Träumerle

Der Blog zur Aue

Archiv: Oktober 2011

Johnny

Der kleine Kerl macht mir Sorgen. Schon vor Wochen waren wir bei der Tierärztin, weil er sich so kratzte und knabberte. Sie konnte keine Ursache finden und tippte auf eine Allergie, doch wir haben ja nichts Neues.
Nun ließ zwar das Kratzen langsam nach, doch er knabbert sich an einer Stelle den Schwanz blutig.
Durch Tipps von Ute, Recherchen im Internet und Gespräche mit anderen Hundebesitzern stellte sich heraus, dass dieses Problem ziemlich oft vorkommt bei Hunden und mögliche Ursache entweder psychisch ist oder aber am Trockenfutter liegt. Nun bekommt Johnny zwar seit Jahren Trockenfutter (aus dem Discounter), ich wechsel immer mal, aber es war für mich die einzige Erklärung.

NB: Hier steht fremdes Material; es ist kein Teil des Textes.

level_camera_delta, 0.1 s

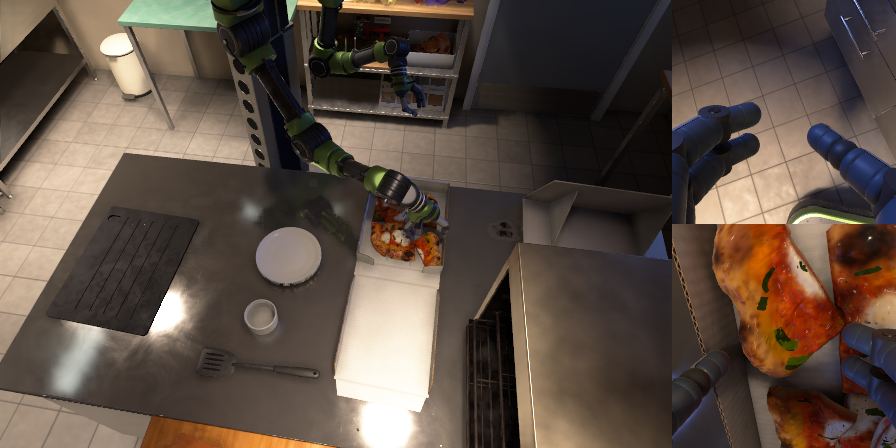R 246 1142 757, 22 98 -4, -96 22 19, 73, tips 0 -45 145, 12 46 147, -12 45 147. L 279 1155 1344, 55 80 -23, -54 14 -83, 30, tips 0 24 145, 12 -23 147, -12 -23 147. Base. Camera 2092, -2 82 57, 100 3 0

Gestern nun besorgten wir besseres Futter (aber auch trockenes) hier im Zooladen. Und heut hab ich Hühnchen gekauft zum Kochen. Jetzt bin ich mal gespannt, wie er sich weiter verhält.

Nun frag ich alle Tierbesitzer unter euch: was füttert ihr und hatte euer Tier auch schon mal dieses Problem?
Ich teste jedenfalls die Futterumstellung, bevor ich der Tierärztin wieder einige Zehner über den Tisch reiche für ein Frage-Antwort-Spiel.
Meine Schwester hatte das gleiche Problem mit ihrer Katze. Sie knabberte sich das Fell ab und der Allergietest (teuer bezahlt) brachte nichts außer der Vermutung, es könne am Futter liegen. Nun bekommt die Miez Hausmannskost und sie hat sich prächtig erholt.

Habt ein schönes sonniges Wochenende!

Tag der Geschenke

Heut sind meine kleinen Basteleien bei den Beschenkten angekommen – die Aktion liegt ja schon paar Monate zurück. Und für alle Neugierigen zeig ich euch, was ich gebastelt habe.
Nichts Großes, ein kleines Lichtlein für die kalte und dunkle Jahreszeit, dazu einige Eicheln und Bucheckern zur Deko.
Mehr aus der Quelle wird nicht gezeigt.